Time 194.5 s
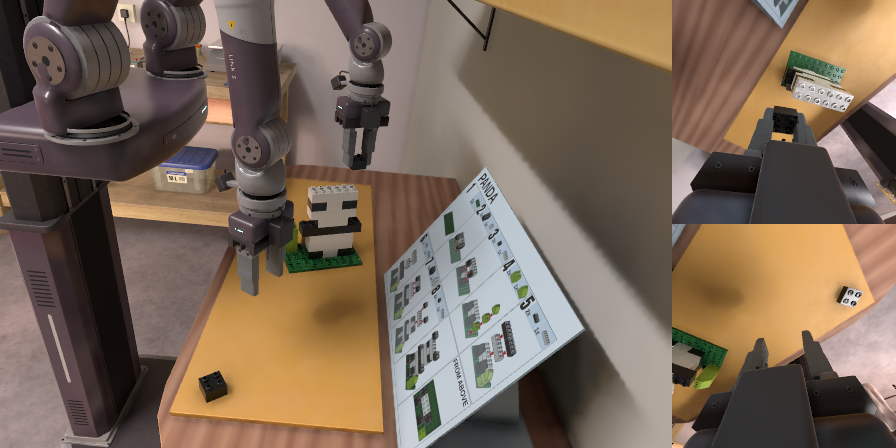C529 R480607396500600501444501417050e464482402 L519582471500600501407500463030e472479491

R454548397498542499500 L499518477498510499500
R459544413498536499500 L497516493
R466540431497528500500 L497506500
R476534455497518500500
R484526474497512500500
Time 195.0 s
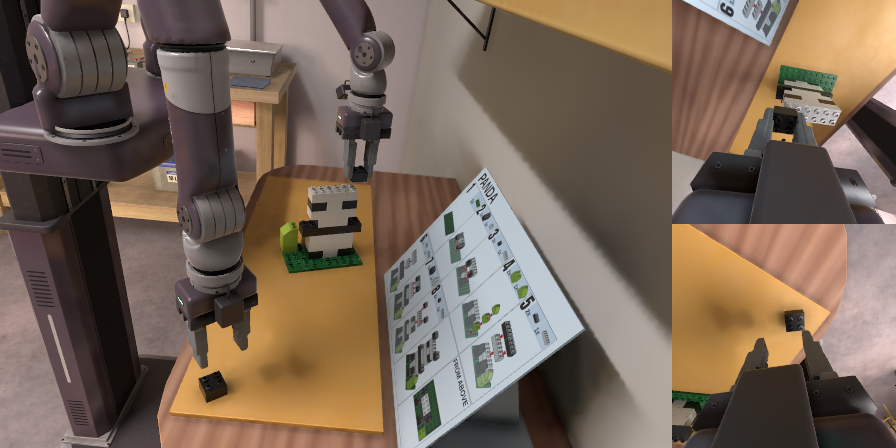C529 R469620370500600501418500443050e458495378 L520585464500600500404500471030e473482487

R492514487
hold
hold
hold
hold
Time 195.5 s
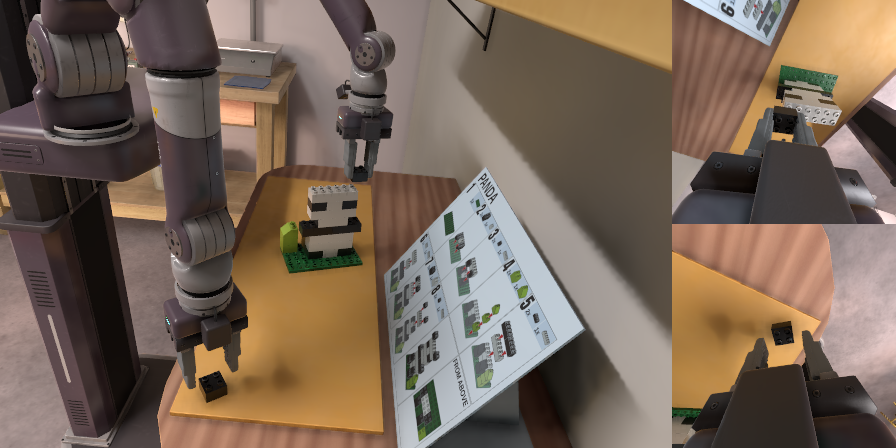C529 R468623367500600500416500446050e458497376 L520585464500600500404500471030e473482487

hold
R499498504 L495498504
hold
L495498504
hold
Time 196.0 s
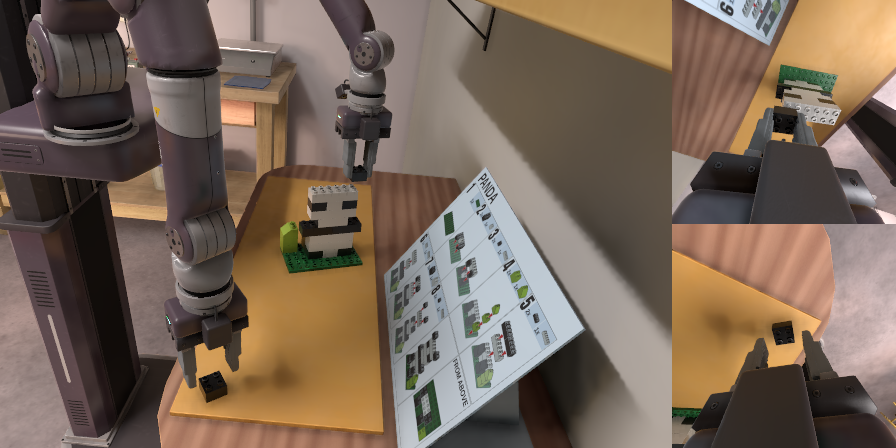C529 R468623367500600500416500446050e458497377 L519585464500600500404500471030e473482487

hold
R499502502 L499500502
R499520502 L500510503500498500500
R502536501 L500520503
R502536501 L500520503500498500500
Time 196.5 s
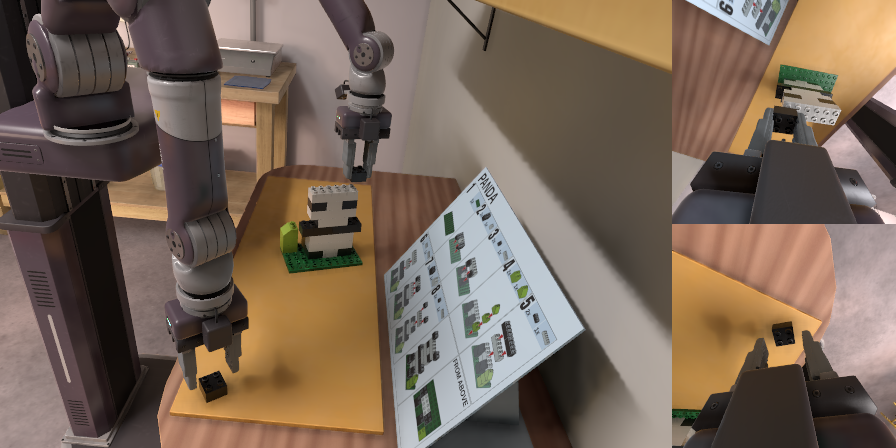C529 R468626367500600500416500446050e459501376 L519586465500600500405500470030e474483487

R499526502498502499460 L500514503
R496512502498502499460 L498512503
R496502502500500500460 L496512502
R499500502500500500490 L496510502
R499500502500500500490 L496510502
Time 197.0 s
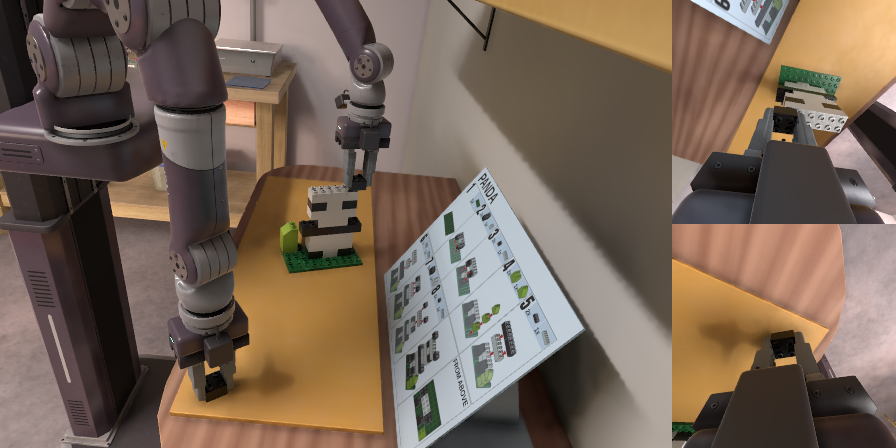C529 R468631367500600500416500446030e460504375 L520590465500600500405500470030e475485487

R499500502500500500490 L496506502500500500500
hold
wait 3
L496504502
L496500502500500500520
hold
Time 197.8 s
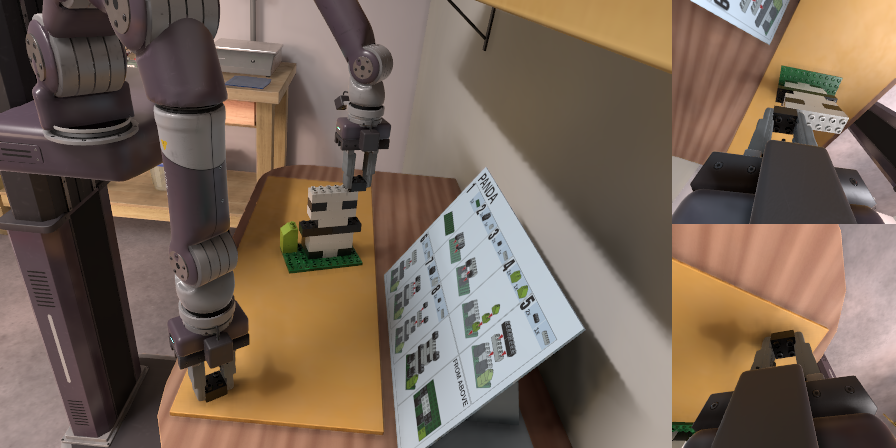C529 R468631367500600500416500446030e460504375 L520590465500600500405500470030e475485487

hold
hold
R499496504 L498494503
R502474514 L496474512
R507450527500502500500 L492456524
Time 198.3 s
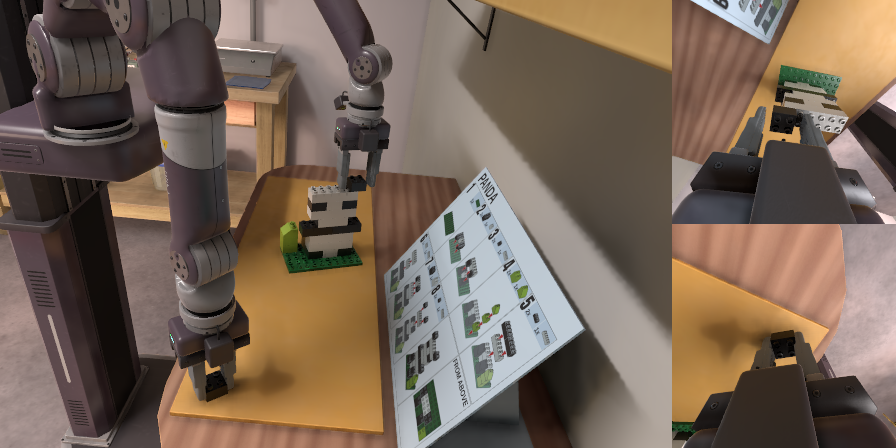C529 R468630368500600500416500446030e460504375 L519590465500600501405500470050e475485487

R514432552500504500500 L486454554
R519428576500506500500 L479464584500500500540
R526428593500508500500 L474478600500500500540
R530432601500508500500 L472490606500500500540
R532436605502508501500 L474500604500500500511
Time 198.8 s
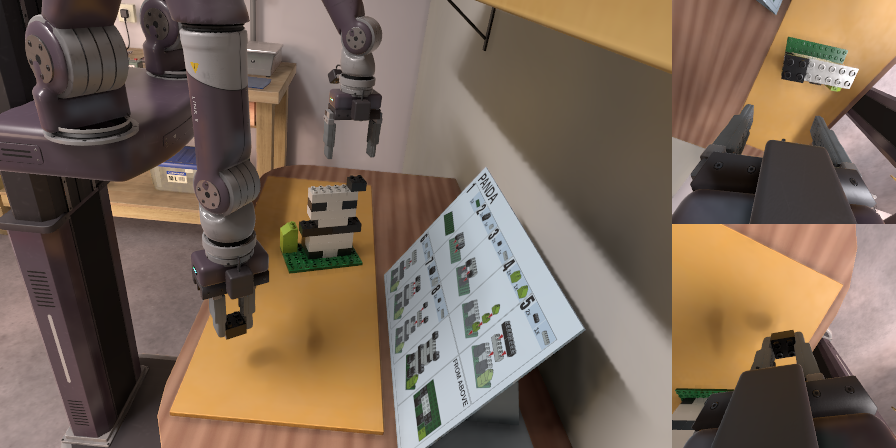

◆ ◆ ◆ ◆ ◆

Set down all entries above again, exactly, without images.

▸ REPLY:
Time 194.5 s
C529 R480607396500600501444501417050e464482402 L519582471500600501407500463030e472479491

R454548397498542499500 L499518477498510499500
R459544413498536499500 L497516493
R466540431497528500500 L497506500
R476534455497518500500
R484526474497512500500
Time 195.0 s
C529 R469620370500600501418500443050e458495378 L520585464500600500404500471030e473482487

R492514487
hold
hold
hold
hold
Time 195.5 s
C529 R468623367500600500416500446050e458497376 L520585464500600500404500471030e473482487

hold
R499498504 L495498504
hold
L495498504
hold
Time 196.0 s
C529 R468623367500600500416500446050e458497377 L519585464500600500404500471030e473482487

hold
R499502502 L499500502
R499520502 L500510503500498500500
R502536501 L500520503
R502536501 L500520503500498500500
Time 196.5 s
C529 R468626367500600500416500446050e459501376 L519586465500600500405500470030e474483487

R499526502498502499460 L500514503
R496512502498502499460 L498512503
R496502502500500500460 L496512502
R499500502500500500490 L496510502
R499500502500500500490 L496510502
Time 197.0 s
C529 R468631367500600500416500446030e460504375 L520590465500600500405500470030e475485487

R499500502500500500490 L496506502500500500500
hold
wait 3
L496504502
L496500502500500500520
hold
Time 197.8 s
C529 R468631367500600500416500446030e460504375 L520590465500600500405500470030e475485487

hold
hold
R499496504 L498494503
R502474514 L496474512
R507450527500502500500 L492456524
Time 198.3 s
C529 R468630368500600500416500446030e460504375 L519590465500600501405500470050e475485487

R514432552500504500500 L486454554
R519428576500506500500 L479464584500500500540
R526428593500508500500 L474478600500500500540
R530432601500508500500 L472490606500500500540
R532436605502508501500 L474500604500500500511
Time 198.8 s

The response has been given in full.